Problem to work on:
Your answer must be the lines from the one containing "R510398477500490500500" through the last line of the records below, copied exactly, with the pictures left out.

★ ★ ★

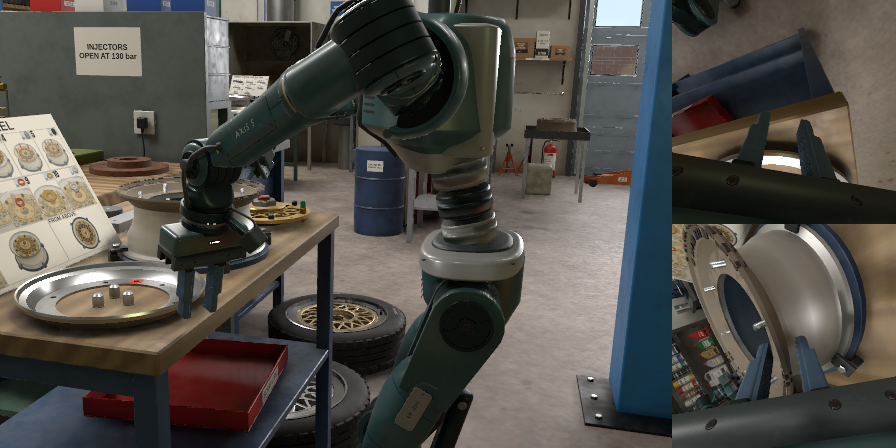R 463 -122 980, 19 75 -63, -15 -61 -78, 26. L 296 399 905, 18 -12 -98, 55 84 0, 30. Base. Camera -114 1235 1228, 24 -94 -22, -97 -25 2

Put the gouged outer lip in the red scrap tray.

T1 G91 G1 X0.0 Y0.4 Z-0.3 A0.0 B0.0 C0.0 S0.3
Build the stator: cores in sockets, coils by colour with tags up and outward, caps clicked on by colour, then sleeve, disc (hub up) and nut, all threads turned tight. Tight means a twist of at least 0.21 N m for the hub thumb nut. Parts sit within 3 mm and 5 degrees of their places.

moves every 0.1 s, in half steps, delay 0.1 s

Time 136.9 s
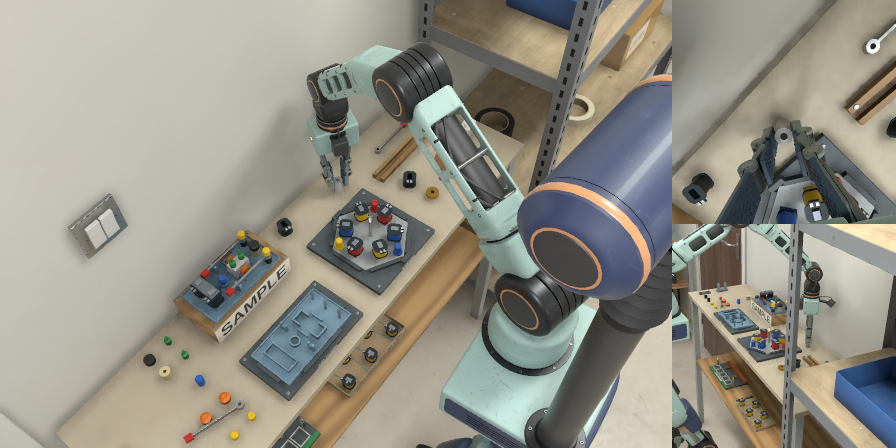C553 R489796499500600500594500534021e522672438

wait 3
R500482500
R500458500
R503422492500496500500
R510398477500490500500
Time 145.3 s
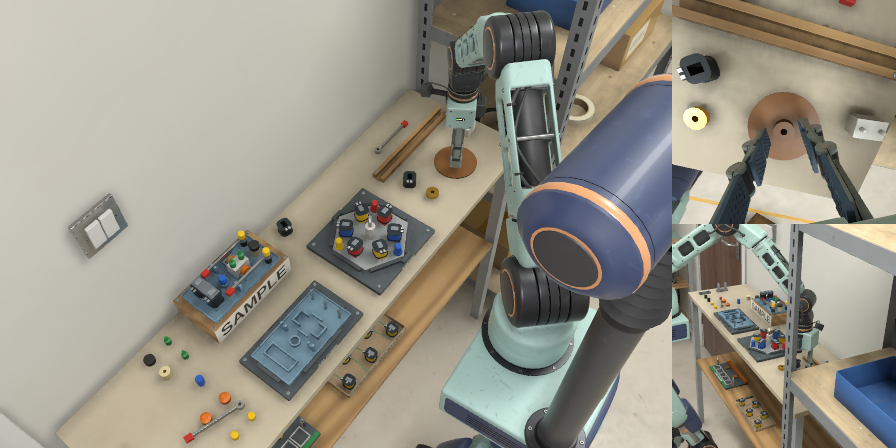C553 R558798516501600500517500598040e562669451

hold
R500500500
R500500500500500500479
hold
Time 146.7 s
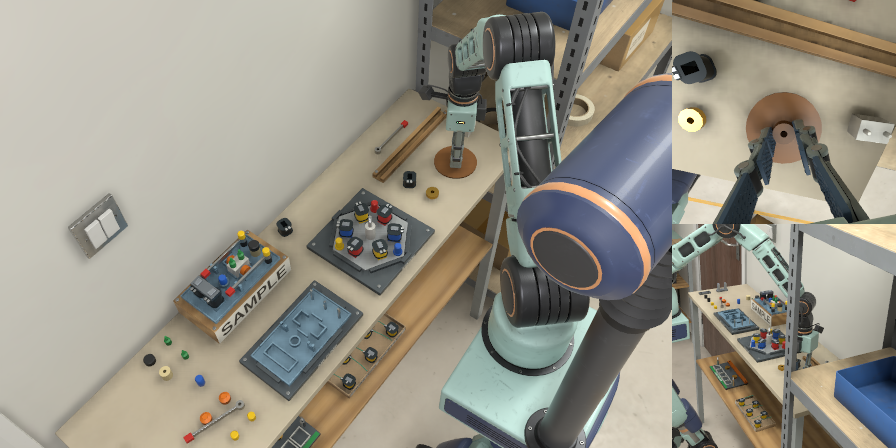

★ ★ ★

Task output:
R510398477500490500500
Time 145.3 s
C553 R558798516501600500517500598040e562669451

hold
R500500500
R500500500500500500479
hold
Time 146.7 s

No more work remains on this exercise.